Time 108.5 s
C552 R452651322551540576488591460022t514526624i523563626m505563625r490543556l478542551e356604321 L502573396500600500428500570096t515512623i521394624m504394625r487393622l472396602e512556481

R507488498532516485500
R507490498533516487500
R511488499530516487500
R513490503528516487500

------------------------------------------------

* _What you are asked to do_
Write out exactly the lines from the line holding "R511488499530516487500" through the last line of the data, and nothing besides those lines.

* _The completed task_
R511488499530516487500
R513490503528516487500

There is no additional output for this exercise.